Much attention is being paid to high-energy density lithium batteries such as lithium-sulfur (Li-S) battery because its specific energy density is much higher than those for commercialized lithium ion batteries [1]. However, many challenges including insulating properties of active materials, sluggish electrochemical reactions, and dissolution of the sulfur species into electrolyte remain unresolved for practical application. Electrolyte properties are essentially concerned with the above serious issues of these batteries. Undesirable side-reactions between electrolytes and the reduction products (lithium polysulfides, Li₂S_m) occur in some non-aqueous electrolytes. The dissolution of the sulfur species, volatility, and flammability of electrolytes have also to be addressed for long-life operation of the Li-S cells. Therefore, development of electrolytes is a key to establishing these batteries [2].

We have determined saturated solubility of Li₂S_m and S₈ in various type of electrolytes ranging from molecular solvents to aprotic and solvate ionic liquids to study factors that govern the dissolution of S₈ and Li₂S_m species into electrolyte. In terms of solvent parameters, the solubility of Li₂S_m was well correlated with Gutmann’s donor number, whereas solubility of S₈ was explained by Hildebrand solubility parameter.
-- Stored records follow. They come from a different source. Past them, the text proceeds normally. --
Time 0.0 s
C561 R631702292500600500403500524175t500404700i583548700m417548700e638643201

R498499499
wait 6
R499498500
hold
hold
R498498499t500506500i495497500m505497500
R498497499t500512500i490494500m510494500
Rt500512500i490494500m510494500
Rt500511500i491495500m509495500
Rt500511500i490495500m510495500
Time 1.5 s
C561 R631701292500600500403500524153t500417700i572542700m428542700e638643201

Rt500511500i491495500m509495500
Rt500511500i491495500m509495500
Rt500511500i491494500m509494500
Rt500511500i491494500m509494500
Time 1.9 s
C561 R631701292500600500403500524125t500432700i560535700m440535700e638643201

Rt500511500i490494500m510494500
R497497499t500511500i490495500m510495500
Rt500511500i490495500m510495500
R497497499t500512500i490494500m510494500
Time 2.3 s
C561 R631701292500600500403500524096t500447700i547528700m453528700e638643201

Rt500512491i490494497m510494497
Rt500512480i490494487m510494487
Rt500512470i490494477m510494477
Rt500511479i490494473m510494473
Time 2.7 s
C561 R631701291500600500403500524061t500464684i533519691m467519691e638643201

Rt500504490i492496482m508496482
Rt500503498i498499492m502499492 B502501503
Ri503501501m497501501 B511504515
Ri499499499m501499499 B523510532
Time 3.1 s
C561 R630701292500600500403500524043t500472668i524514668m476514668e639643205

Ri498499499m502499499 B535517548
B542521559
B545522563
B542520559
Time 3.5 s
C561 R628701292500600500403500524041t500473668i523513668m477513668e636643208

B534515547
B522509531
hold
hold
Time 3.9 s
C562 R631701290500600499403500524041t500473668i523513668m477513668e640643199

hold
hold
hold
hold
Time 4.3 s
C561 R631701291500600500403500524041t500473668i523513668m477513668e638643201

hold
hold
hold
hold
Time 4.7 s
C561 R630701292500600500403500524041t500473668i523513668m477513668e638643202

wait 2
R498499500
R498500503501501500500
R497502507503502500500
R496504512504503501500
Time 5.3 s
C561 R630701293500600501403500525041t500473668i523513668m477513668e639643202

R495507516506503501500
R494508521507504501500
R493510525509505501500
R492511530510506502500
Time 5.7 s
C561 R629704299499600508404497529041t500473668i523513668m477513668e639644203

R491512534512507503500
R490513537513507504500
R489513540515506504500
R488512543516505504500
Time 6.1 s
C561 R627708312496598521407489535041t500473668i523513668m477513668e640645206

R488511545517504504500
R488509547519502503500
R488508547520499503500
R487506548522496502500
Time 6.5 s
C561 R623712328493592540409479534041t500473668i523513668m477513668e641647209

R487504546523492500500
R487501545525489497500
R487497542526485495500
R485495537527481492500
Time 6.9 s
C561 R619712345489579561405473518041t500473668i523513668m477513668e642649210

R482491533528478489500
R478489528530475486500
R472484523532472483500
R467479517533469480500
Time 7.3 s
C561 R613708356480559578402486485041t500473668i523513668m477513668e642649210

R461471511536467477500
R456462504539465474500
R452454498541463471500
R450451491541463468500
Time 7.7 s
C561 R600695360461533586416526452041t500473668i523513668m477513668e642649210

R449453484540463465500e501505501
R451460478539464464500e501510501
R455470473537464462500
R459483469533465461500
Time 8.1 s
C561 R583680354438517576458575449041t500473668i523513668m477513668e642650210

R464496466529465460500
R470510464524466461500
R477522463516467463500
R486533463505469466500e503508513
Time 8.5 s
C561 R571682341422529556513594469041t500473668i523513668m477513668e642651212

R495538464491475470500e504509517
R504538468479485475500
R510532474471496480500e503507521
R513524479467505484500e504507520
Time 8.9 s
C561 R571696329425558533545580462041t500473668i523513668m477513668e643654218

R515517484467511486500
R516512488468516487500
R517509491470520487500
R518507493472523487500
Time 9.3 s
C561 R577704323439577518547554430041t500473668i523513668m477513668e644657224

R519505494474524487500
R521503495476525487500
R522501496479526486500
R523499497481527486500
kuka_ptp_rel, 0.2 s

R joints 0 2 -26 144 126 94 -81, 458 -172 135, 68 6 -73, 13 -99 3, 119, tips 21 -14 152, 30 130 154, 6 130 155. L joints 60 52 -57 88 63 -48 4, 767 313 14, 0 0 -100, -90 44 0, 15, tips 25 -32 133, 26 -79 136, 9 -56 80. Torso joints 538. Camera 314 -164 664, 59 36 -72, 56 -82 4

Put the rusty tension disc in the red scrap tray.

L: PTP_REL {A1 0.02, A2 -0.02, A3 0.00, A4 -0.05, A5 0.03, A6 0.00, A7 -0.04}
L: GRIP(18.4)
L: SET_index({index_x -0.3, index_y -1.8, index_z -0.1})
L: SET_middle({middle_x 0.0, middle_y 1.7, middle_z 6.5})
Although weakly coordinating solvents having low donor number could greatly suppressed dissolution of Li₂S_m, supporting lithium salts (e.g., LiTFSA) were hardly soluble in such weakly coordinating solvents. An exception was ionic liquid-based electrolytes: ionic liquids having a weakly coordinating anion can dissolve the supporting salt while suppressing dissolution of Li₂S_m. We show how the electrolyte properties of the ionic liquids link to the cell performance such as large capacity, high Coulombic efficiency, and good reversibility.

Reference

[1] P. G. Bruce, S. A. Freunberger, L. J. Hardwick, and J-M. Tarascon, Nat. Mater., 11, 19 (2012).

[2] M. Watanabe M. L. Thomas, S. Zhang, K. Ueno, T. Yasuda, K. Dokko, Chem. Rev., ASAP (2017).